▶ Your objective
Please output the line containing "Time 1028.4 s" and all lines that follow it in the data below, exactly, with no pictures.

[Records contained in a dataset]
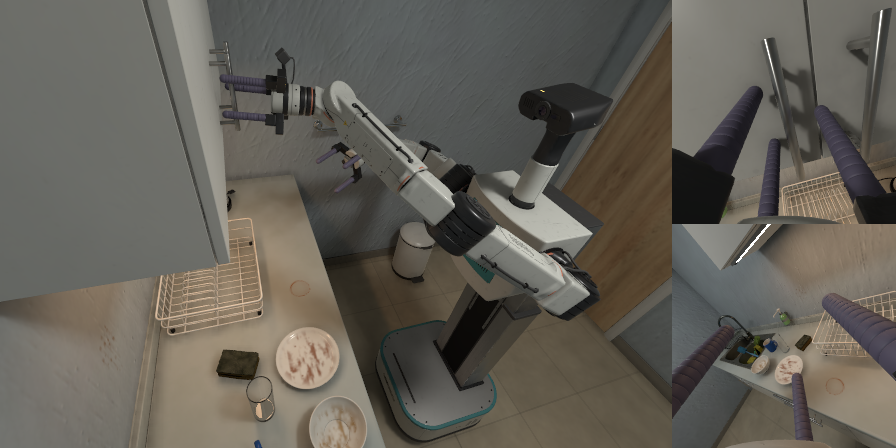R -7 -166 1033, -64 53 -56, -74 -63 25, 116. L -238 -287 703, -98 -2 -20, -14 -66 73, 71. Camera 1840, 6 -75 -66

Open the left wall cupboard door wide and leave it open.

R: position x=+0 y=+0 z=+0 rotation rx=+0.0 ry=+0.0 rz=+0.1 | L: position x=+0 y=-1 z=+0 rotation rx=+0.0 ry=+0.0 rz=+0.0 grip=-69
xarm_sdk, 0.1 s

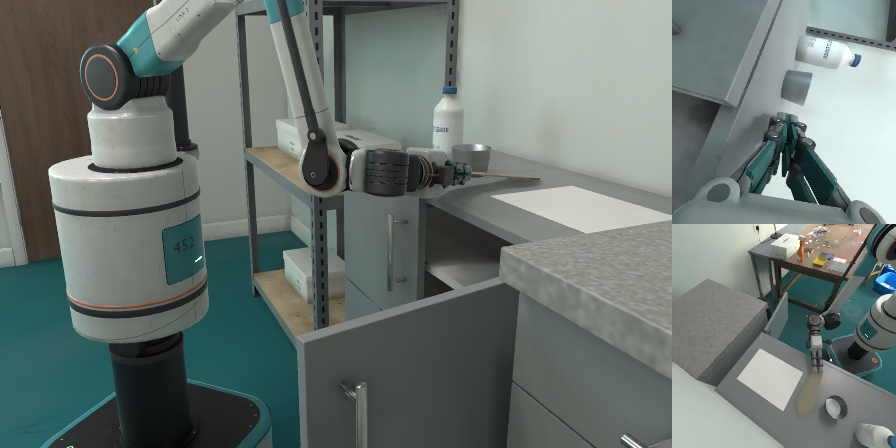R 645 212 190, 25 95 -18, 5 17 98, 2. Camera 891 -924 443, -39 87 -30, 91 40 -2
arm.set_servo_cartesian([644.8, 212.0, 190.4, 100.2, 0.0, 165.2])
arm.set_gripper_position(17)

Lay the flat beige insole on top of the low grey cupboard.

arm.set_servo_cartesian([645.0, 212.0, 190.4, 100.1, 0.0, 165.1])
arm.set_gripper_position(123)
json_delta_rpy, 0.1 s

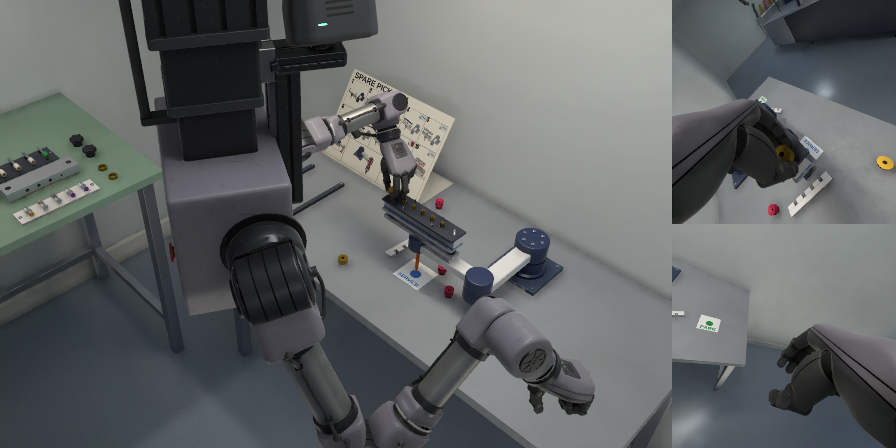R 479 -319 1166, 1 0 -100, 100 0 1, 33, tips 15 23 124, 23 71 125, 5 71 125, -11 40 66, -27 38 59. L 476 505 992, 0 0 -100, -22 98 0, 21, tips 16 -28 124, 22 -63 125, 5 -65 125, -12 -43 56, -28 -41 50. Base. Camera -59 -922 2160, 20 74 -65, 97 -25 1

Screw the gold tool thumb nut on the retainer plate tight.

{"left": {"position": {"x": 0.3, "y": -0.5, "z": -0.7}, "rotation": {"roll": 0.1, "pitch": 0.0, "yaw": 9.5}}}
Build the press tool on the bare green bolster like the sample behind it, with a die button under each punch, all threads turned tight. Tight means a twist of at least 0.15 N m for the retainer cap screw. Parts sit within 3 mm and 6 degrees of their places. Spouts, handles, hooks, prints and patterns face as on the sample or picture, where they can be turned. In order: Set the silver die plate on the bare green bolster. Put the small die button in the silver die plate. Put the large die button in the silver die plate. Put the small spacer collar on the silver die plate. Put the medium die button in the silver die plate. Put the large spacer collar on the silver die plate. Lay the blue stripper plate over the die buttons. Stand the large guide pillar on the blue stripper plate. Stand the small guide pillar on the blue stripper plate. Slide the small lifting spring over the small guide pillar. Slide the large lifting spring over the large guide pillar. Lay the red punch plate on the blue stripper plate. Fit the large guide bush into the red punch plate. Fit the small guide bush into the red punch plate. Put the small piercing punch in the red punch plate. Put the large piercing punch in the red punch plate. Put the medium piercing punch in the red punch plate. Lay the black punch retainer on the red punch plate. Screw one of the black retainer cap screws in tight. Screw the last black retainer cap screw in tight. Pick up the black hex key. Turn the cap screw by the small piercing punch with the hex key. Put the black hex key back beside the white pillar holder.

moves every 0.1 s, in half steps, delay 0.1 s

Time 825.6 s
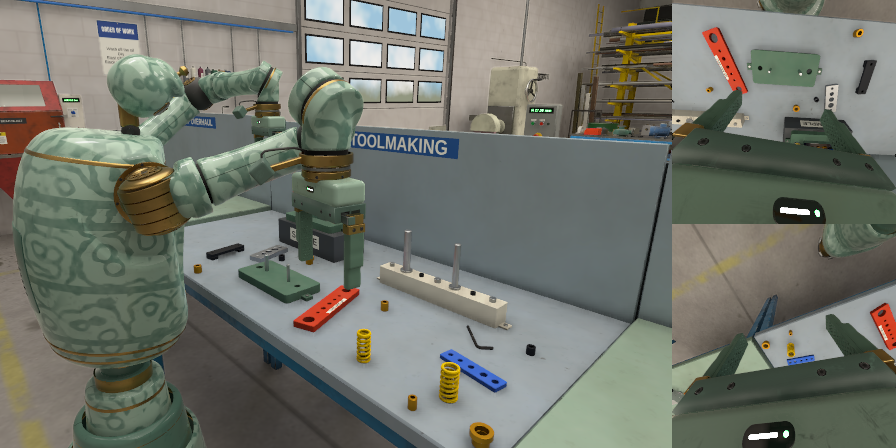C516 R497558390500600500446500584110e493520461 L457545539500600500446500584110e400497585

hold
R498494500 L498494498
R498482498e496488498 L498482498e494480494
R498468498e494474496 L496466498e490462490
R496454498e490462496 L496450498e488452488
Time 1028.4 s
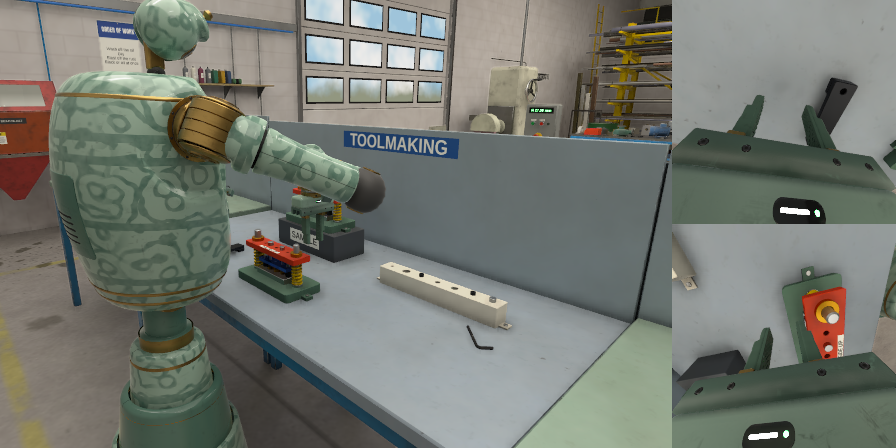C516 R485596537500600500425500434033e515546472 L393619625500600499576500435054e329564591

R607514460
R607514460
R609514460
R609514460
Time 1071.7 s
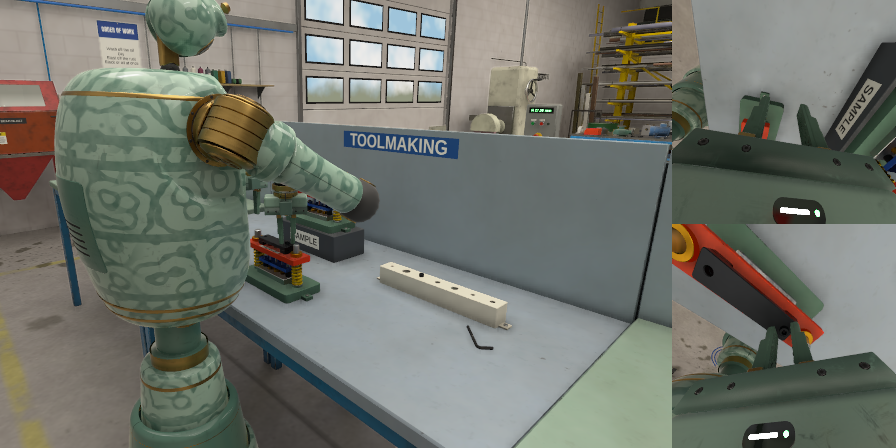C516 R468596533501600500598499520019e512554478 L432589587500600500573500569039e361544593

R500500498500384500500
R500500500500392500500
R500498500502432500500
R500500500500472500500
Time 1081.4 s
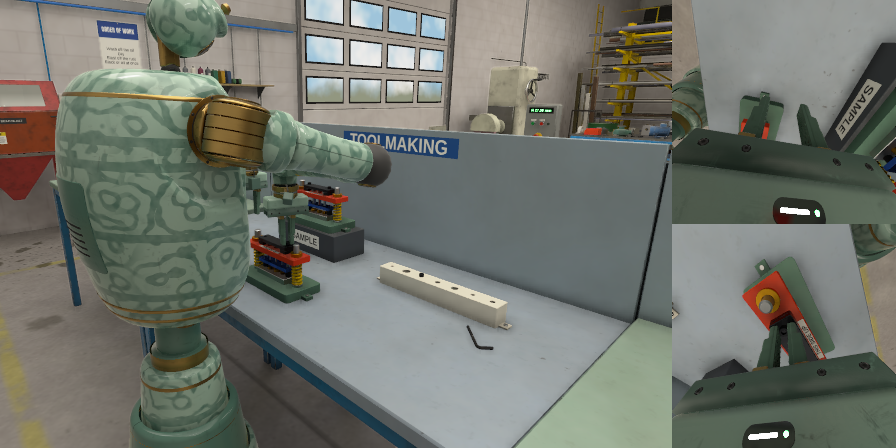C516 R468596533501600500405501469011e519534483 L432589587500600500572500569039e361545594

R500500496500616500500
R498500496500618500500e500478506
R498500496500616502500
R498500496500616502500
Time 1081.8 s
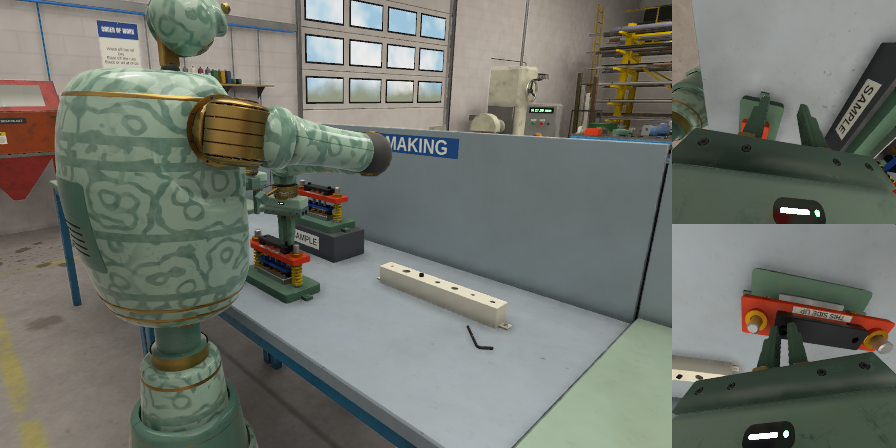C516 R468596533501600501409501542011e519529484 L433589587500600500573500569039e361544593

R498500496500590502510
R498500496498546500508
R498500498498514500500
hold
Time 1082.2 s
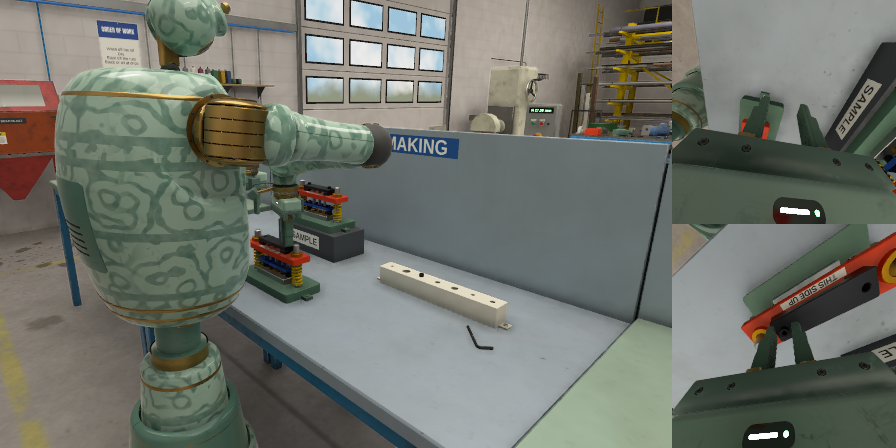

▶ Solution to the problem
Time 1028.4 s
C516 R485596537500600500425500434033e515546472 L393619625500600499576500435054e329564591

R607514460
R607514460
R609514460
R609514460
Time 1071.7 s
C516 R468596533501600500598499520019e512554478 L432589587500600500573500569039e361544593

R500500498500384500500
R500500500500392500500
R500498500502432500500
R500500500500472500500
Time 1081.4 s
C516 R468596533501600500405501469011e519534483 L432589587500600500572500569039e361545594

R500500496500616500500
R498500496500618500500e500478506
R498500496500616502500
R498500496500616502500
Time 1081.8 s
C516 R468596533501600501409501542011e519529484 L433589587500600500573500569039e361544593

R498500496500590502510
R498500496498546500508
R498500498498514500500
hold
Time 1082.2 s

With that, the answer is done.